Linkage of an American pedigree with palmoplantar keratoderma and malignancy (palmoplantar ectodermal dysplasia type III) to 17q24. Literature survey and proposed updated classification of the keratodermas

Affiliations
  • PMID: 8651714
Review

Linkage of an American pedigree with palmoplantar keratoderma and malignancy (palmoplantar ectodermal dysplasia type III) to 17q24. Literature survey and proposed updated classification of the keratodermas

H P Stevens et al. Arch Dermatol. 1996 Jun.

Abstract

Objectives: To determine linkage in a pedigree with palmoplantar keratoderma (PPK) associated with squamous cell carcinoma of the esophagus.

Design: A large American pedigree was studied and the clinical phenotype was described. Linkage analysis was performed using genomic DNA from key individuals.

Setting: A community-based family study.

Patients: The family pedigree was expanded from a single index case.

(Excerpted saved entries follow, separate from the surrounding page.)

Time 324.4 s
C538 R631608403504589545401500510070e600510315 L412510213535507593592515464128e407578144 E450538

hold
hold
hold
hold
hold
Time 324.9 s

Main outcome measures: To demonstrate linkage and the relative risk of squamous cell carcinoma of the esophagus in this pedigree.

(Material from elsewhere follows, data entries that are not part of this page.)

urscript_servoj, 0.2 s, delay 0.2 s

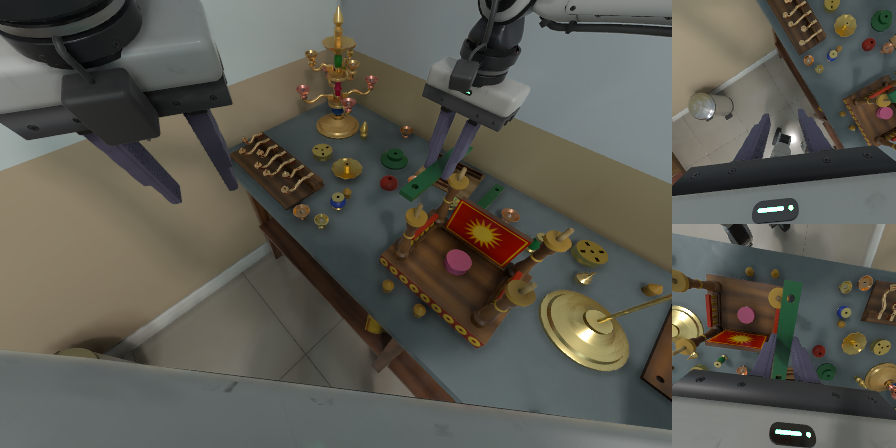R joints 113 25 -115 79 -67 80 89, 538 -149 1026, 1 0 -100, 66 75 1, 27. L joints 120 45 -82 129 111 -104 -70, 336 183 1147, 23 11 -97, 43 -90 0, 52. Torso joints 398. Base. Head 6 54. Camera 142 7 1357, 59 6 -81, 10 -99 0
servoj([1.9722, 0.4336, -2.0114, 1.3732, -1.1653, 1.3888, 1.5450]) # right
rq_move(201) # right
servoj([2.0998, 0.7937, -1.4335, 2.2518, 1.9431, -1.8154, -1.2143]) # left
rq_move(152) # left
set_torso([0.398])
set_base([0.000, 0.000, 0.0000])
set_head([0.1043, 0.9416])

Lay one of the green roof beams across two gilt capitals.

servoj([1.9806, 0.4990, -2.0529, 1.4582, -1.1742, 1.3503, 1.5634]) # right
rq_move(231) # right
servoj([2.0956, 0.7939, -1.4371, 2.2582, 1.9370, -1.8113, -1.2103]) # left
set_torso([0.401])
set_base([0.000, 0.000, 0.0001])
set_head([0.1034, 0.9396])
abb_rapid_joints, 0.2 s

Results: Focal PPK was inherited as an autosomal dominant with variable expression, but signs were not limited to the palmoplantar epidermis. The generalized nature of this pattern of PPK was highlighted by the perifollicular papules and oral hyperkeratosis. Affected individuals (125 individuals) in 7 generations were identified, with 17 affected individuals having associated cancer. Seven of the 8 squamous cell carcinomas of the esophagus occurred in smokers. Other tumors were seen in nonsmokers, but these were not significantly increased. The combined male-female expected incidence of squamous cell carcinoma of the mouth and esophagus was 0.21; observed, 8 (relative risk of 38; P < .001). Linkage to the tylosis and esophageal cancer gene locus on 17q24 was demonstrated with a maximum 2-point lod score of 8.20 at zero recombination fraction for the DNA marker D17S1603.

Conclusion: The distinctive clinical phenotype in this family suggests a new classification for PPKs, in particular a reappraisal of the phenotype as a focal PPK. A very similar phenotype is found in patients with keratin K16 gene mutations.